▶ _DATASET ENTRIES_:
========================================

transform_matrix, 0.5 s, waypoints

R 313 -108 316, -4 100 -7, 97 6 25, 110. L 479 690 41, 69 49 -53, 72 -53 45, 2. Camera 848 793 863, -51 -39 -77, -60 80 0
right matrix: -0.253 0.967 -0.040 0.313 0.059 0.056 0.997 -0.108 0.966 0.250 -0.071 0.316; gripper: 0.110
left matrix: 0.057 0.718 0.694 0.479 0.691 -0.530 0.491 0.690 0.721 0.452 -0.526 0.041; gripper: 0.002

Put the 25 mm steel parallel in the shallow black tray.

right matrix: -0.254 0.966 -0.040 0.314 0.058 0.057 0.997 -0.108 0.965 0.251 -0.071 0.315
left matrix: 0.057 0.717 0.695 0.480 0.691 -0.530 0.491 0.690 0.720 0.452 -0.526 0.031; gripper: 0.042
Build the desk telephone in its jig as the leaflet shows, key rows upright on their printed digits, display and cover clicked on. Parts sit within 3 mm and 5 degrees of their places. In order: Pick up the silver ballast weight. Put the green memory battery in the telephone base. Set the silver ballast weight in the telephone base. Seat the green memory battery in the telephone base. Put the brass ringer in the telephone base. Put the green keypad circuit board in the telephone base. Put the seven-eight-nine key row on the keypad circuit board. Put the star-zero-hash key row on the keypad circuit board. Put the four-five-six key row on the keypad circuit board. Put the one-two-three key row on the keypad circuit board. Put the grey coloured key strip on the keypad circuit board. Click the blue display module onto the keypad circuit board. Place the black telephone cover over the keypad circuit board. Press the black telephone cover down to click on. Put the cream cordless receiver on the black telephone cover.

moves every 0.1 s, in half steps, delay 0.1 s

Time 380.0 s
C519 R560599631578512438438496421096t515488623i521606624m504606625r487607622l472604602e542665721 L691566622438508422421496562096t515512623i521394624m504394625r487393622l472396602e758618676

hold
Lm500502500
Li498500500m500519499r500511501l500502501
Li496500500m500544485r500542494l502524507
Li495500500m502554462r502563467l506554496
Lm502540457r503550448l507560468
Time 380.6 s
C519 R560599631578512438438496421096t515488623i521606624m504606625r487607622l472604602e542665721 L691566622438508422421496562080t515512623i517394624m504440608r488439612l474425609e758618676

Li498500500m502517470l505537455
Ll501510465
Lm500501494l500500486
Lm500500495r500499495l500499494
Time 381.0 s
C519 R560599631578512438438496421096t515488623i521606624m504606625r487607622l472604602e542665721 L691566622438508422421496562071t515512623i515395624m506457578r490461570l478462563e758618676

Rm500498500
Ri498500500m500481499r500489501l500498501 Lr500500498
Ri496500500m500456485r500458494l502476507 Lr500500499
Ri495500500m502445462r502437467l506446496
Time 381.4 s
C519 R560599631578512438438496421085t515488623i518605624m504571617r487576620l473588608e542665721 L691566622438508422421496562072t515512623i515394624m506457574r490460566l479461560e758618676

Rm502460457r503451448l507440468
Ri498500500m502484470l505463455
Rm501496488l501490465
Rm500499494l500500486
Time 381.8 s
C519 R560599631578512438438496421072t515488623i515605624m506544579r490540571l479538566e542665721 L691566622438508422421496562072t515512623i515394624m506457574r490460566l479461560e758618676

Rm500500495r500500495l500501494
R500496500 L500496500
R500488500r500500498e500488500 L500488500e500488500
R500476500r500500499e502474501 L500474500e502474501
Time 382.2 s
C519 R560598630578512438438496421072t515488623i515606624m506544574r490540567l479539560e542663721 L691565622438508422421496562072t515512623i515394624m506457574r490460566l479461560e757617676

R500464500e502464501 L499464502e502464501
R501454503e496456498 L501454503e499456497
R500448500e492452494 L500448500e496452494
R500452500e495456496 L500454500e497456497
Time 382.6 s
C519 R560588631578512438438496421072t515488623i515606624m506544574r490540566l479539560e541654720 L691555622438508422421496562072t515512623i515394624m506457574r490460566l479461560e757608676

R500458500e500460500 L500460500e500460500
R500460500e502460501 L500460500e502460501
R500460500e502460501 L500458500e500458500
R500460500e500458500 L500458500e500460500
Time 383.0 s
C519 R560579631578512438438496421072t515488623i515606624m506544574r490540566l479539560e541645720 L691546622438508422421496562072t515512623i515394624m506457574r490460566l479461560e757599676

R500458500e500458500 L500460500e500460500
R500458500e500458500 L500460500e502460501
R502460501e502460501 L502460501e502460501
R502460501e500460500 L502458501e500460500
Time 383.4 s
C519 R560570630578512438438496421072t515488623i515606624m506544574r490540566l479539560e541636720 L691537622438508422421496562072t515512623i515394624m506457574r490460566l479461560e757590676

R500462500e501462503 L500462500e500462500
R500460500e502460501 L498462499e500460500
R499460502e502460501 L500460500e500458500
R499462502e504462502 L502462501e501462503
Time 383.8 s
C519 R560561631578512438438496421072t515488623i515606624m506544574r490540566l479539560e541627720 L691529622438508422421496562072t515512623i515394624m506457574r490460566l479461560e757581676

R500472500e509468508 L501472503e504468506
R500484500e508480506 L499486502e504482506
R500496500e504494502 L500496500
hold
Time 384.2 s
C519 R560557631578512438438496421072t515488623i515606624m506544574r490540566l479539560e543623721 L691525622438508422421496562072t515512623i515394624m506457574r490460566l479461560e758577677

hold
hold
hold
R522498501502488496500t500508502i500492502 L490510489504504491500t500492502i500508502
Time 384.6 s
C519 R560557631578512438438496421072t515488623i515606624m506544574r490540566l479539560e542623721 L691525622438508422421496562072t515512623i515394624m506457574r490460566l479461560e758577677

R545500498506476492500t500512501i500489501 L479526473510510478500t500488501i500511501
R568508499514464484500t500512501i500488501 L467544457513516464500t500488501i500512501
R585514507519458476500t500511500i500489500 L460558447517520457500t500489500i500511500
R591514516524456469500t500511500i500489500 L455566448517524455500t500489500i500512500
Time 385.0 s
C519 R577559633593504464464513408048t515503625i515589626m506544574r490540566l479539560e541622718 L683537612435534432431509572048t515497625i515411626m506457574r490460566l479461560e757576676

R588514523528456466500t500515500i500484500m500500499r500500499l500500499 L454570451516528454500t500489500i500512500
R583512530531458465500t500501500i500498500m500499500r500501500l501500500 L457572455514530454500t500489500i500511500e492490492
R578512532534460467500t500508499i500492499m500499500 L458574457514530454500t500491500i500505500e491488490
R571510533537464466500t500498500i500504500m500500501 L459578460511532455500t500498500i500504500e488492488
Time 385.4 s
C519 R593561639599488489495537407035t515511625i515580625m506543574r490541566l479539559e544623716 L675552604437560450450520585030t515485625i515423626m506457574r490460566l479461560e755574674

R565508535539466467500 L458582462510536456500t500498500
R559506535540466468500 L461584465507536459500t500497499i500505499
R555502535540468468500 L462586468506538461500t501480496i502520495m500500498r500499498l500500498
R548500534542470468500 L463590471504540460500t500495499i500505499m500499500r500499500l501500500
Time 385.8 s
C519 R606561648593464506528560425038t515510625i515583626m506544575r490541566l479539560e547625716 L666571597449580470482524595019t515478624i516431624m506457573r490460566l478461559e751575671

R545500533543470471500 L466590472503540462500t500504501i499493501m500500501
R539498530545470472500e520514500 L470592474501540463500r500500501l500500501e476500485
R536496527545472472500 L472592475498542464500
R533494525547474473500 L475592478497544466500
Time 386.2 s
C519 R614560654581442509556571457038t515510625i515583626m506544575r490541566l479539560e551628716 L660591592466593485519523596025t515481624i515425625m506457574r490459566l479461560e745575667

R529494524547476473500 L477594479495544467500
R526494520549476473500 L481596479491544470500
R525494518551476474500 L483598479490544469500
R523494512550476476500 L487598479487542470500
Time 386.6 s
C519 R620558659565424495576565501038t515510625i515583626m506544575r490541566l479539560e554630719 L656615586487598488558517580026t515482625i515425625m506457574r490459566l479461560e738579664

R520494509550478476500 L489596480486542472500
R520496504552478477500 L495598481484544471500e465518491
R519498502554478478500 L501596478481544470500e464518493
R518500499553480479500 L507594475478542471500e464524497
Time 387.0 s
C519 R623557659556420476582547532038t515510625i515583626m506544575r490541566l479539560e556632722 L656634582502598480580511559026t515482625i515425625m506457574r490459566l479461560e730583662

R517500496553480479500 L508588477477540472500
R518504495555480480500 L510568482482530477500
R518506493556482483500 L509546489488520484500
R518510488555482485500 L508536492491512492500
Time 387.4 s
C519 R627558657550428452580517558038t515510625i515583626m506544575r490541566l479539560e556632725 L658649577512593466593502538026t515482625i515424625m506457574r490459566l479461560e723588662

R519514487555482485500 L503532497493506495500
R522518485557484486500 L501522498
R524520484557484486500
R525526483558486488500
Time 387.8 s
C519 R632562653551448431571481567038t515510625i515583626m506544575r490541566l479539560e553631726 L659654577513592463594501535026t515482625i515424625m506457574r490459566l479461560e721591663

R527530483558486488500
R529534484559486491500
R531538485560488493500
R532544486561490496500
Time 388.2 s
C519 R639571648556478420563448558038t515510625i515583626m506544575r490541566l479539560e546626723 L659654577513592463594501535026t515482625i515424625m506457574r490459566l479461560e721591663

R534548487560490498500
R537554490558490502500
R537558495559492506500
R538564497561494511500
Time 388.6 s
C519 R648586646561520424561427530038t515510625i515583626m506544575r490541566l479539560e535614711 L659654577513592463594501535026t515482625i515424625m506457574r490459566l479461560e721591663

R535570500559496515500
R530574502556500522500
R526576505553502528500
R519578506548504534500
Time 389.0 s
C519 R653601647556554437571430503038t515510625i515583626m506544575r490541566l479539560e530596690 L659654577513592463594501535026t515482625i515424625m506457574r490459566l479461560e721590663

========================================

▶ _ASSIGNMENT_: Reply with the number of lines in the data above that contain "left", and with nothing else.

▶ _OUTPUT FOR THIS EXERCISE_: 2